TheMagicianYesterday, Pando and others reported Box’s pre-IPO funding round which carried an apparent $2.4 billion valuation. I argued that it’s a troubling development for the late-stage company, which has been forced to delay its listing amid worsening market conditions and a tepid response to its recent financial performance.

More troubling however are the provisions of that funding round, found buried within the company’s updated S-1.

Box’s newest funders TPG and returning investors Coatue are evidently no more confident in its IPO prospects than the company’s own bankers. They felt compelled (and able) to bake in some pretty nasty “poison pill” covenants into this new funding round.

Put simply, if Box doesn’t have a healthy IPO, and quick, it’s going to cost the company big time.

A look at the updated S-1 reveals that Box has just one year to go public or the company must pay its late stage investors a $0.75 per share penalty for each quarter beyond one year which the IPO is delayed. Equally ugly, is the fact that the company must get out (either via IPO or acquisition) at a value of no less than $20 per share (approximately $2.4 billion total valuation) or TPG and Coatue will be entitled to a 10 percent discount against that reduced IPO share price.

In its updated S-1, Box writes:

In July 2014, we issued 7,500,000 shares of Series F redeemable convertible preferred stock at $20.00 per share for gross proceeds of $150.0 million. Under the terms of the arrangement, the redemption value for the Series F redeemable convertible preferred stock is determined based on a $3 per year return on the original purchase price. Additionally, if we consummate an initial public offering on or prior to July 7, 2015, each share of Series F redeemable convertible preferred stock will convert into shares of Class A common stock equal to $20.00 divided by the lesser of 90% of the price per share of Class A common stock or $20.00. If we consummate an initial public offering after July 7, 2015, holders of Series F redeemable convertible preferred stock will receive shares of Class A common stock with a value equal to $20 plus $3 per year, calculated on a quarterly basis (based on a 360 day year) with no compounding, through such date. In addition, in certain circumstances, the shares of Class A common stock issuable upon conversion of the Series F redeemable convertible preferred stock are subject to a floor limitation.

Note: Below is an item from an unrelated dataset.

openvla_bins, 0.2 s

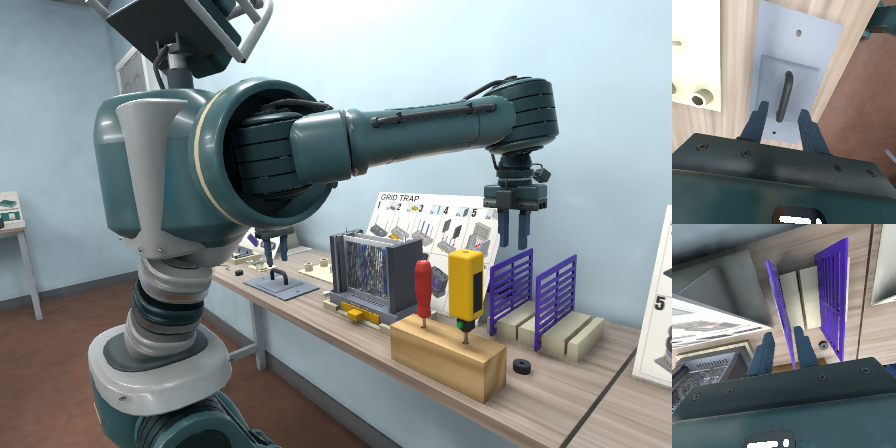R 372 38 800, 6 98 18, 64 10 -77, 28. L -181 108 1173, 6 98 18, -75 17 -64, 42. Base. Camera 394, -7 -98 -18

As I’ve written time and again, Box’s destiny is hardly certain at this stage and drawing such rigid lines in the sand could easily come back to burn the company. Levie, it seems, had no other choice than to accept these onerous terms.

It’s not altogether uncommon for late stage investors to request downside protection when a company’s performance is in question. Early stage investors do the same by way of liquidation preference and discounted, capped notes. But the very extent of TPG and Coatue’s protections suggest that Box was in a particularly bad negotiating position. With just eight months of runway left when filing its S-1 in March, this is indeed the case.

In the year ended January 31, 2014, Box posted $168 million in losses despite generating $124 million in revenue. This left the company with just $109 million in cash at the time. In its updated S-1, box posted revenue of $45.3 million over the three month period ending April 30, a figure that is up some 93.6 percent over the same period a year earlier. It was unable to rein in its losses at the same rate, however, posting $38.5 million in net losses for the quarter, an improvement of just 13 percent. The company had just $79.26 million in cash remaining before raising this latest round.

Yes, these numbers look better than a year ago, but they’re hardly the picture of a healthy company. As IVP’s Jules Maltz recently explained, Wall Street has moved beyond rewarding SaaS growth at the expense of forward-looking metrics like retention and profitability. Box, for what it’s worth, posted a healthy a retention rate of 135 percent in its latest quarter, suggesting that if it can keep on the same path it may one day be able to flip the switch to more profitable operation.

Nonetheless, in light of Wall Street’s apprehension around the enterprise SaaS sector, Levie will likely have to continue its belt-tightening in Q2 of this year if he wants to enter the markets this fall without triggering Coatue’s poison pill provision.

Such is the life of a late stage enterprise CEO.